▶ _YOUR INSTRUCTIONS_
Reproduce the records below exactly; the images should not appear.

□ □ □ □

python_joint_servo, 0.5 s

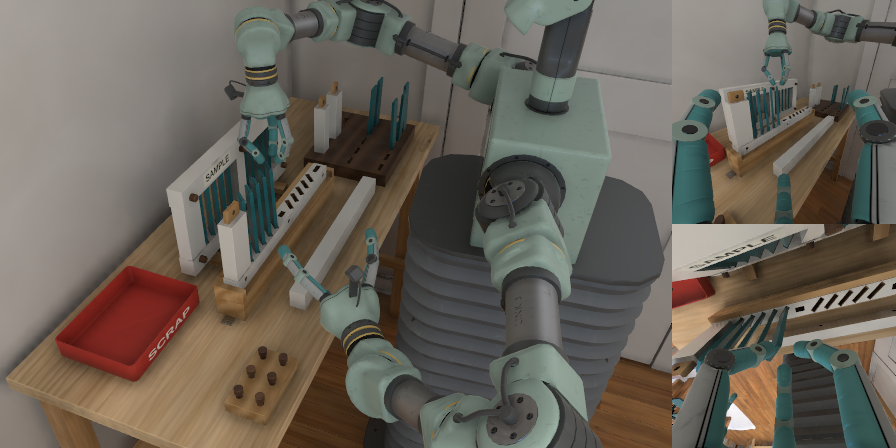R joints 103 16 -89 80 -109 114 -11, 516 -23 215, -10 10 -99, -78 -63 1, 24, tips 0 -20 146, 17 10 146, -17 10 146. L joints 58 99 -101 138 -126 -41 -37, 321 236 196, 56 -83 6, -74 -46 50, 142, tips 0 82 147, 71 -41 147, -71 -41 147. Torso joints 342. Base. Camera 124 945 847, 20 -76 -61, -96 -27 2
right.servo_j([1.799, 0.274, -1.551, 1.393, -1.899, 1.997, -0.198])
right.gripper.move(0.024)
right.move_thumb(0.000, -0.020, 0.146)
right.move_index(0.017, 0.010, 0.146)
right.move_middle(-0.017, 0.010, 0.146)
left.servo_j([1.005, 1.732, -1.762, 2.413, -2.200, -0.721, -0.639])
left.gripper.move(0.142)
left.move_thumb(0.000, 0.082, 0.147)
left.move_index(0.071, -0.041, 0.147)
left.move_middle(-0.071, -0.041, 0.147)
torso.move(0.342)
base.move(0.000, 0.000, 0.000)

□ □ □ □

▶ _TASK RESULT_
python_joint_servo, 0.5 s

R joints 103 16 -89 80 -109 114 -11, 516 -23 215, -10 10 -99, -78 -63 1, 24, tips 0 -20 146, 17 10 146, -17 10 146. L joints 58 99 -101 138 -126 -41 -37, 321 236 196, 56 -83 6, -74 -46 50, 142, tips 0 82 147, 71 -41 147, -71 -41 147. Torso joints 342. Base. Camera 124 945 847, 20 -76 -61, -96 -27 2
right.servo_j([1.799, 0.274, -1.551, 1.393, -1.899, 1.997, -0.198])
right.gripper.move(0.024)
right.move_thumb(0.000, -0.020, 0.146)
right.move_index(0.017, 0.010, 0.146)
right.move_middle(-0.017, 0.010, 0.146)
left.servo_j([1.005, 1.732, -1.762, 2.413, -2.200, -0.721, -0.639])
left.gripper.move(0.142)
left.move_thumb(0.000, 0.082, 0.147)
left.move_index(0.071, -0.041, 0.147)
left.move_middle(-0.071, -0.041, 0.147)
torso.move(0.342)
base.move(0.000, 0.000, 0.000)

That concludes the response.